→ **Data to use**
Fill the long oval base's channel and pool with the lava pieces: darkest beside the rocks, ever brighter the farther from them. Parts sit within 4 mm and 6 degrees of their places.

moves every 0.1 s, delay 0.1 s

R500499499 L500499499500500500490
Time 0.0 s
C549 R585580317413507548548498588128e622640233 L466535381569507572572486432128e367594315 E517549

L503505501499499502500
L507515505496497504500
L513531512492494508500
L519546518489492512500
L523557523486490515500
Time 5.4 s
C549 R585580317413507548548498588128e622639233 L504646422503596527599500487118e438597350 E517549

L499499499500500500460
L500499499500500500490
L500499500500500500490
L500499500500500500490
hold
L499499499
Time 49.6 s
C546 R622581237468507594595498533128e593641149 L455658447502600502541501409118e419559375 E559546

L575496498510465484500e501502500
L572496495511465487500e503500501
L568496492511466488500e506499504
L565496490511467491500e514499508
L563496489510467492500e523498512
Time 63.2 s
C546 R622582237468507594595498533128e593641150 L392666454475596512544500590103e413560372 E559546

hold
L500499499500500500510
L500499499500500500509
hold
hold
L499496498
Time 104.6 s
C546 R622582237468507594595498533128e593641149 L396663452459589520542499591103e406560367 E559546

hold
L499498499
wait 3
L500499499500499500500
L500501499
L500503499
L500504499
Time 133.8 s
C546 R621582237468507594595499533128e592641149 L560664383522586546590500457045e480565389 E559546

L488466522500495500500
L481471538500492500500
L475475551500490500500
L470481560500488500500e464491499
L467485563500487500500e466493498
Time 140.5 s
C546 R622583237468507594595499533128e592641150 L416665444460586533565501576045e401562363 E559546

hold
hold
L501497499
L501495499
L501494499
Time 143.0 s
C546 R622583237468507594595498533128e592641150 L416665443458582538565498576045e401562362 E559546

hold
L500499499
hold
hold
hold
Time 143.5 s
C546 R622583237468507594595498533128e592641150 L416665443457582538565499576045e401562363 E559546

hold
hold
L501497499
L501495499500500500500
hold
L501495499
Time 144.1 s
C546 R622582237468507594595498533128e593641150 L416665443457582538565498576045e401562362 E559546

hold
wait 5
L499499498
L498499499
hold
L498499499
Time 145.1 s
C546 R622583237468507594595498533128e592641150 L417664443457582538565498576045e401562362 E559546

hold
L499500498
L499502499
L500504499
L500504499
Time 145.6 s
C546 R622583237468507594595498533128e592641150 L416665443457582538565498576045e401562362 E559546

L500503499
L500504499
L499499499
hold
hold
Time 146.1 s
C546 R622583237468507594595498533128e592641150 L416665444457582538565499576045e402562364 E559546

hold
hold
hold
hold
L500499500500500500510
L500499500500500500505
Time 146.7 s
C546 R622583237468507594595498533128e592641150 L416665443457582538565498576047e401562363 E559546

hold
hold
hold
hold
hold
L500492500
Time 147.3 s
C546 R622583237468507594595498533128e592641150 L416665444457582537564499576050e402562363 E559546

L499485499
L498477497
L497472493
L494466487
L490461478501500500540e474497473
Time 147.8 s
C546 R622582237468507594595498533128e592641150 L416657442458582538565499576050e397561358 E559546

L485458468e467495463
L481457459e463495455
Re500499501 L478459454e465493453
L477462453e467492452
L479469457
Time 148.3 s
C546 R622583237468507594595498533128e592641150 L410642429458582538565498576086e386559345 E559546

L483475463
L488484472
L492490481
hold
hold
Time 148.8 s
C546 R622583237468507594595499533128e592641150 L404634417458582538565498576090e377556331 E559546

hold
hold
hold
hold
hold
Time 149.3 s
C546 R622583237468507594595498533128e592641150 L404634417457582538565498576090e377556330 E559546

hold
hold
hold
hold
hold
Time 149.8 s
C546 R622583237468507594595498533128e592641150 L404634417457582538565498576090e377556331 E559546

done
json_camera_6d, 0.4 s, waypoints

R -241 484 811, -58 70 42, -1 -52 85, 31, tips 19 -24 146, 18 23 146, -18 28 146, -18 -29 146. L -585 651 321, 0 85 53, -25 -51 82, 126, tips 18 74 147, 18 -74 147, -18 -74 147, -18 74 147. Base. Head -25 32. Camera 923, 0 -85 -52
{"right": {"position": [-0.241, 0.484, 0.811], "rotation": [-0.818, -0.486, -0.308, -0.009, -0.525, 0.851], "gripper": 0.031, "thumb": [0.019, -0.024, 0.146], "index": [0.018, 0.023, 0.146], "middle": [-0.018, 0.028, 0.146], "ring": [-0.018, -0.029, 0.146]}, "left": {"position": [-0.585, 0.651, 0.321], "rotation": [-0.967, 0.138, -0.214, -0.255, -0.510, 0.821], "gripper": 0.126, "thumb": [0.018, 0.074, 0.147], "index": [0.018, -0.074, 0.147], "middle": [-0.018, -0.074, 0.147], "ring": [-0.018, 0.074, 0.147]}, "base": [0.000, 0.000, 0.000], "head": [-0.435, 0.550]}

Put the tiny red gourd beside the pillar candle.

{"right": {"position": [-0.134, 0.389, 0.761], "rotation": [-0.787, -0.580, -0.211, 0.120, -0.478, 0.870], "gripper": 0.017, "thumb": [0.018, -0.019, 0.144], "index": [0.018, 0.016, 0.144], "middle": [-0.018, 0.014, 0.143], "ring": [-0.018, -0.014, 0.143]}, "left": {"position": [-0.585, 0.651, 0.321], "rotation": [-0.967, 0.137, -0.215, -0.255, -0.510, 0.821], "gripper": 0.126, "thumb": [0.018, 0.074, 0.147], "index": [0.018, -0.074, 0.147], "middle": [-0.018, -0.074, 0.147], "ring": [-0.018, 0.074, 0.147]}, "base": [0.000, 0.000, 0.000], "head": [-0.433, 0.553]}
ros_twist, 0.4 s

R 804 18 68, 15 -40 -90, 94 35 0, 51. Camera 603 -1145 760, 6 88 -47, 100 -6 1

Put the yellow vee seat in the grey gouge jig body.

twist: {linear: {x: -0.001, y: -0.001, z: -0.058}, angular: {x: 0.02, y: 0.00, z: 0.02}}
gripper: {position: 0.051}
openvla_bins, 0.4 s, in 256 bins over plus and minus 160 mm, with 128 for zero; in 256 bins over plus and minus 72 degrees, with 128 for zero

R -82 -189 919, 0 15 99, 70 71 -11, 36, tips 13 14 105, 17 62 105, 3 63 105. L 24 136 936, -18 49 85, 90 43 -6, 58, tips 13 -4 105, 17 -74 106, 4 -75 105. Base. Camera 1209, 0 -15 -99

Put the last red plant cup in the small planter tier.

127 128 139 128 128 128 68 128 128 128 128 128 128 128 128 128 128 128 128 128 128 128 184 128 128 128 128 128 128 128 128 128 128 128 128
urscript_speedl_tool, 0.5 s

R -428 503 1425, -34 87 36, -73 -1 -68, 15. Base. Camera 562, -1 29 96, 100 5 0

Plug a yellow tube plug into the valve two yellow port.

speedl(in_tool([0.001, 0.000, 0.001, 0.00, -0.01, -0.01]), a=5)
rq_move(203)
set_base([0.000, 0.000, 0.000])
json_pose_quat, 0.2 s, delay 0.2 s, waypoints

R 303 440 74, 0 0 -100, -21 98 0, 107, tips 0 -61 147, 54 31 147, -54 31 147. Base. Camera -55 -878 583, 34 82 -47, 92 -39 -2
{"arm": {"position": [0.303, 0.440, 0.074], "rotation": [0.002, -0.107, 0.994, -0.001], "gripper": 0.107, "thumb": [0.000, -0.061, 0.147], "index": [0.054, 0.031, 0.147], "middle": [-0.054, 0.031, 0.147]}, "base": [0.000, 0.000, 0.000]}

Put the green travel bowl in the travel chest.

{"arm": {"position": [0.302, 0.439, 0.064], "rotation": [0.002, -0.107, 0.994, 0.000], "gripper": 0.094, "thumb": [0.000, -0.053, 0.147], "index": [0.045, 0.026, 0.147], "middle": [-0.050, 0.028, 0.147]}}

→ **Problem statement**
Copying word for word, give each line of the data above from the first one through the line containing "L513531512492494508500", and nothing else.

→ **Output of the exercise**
Fill the long oval base's channel and pool with the lava pieces: darkest beside the rocks, ever brighter the farther from them. Parts sit within 4 mm and 6 degrees of their places.

moves every 0.1 s, delay 0.1 s

R500499499 L500499499500500500490
Time 0.0 s
C549 R585580317413507548548498588128e622640233 L466535381569507572572486432128e367594315 E517549

L503505501499499502500
L507515505496497504500
L513531512492494508500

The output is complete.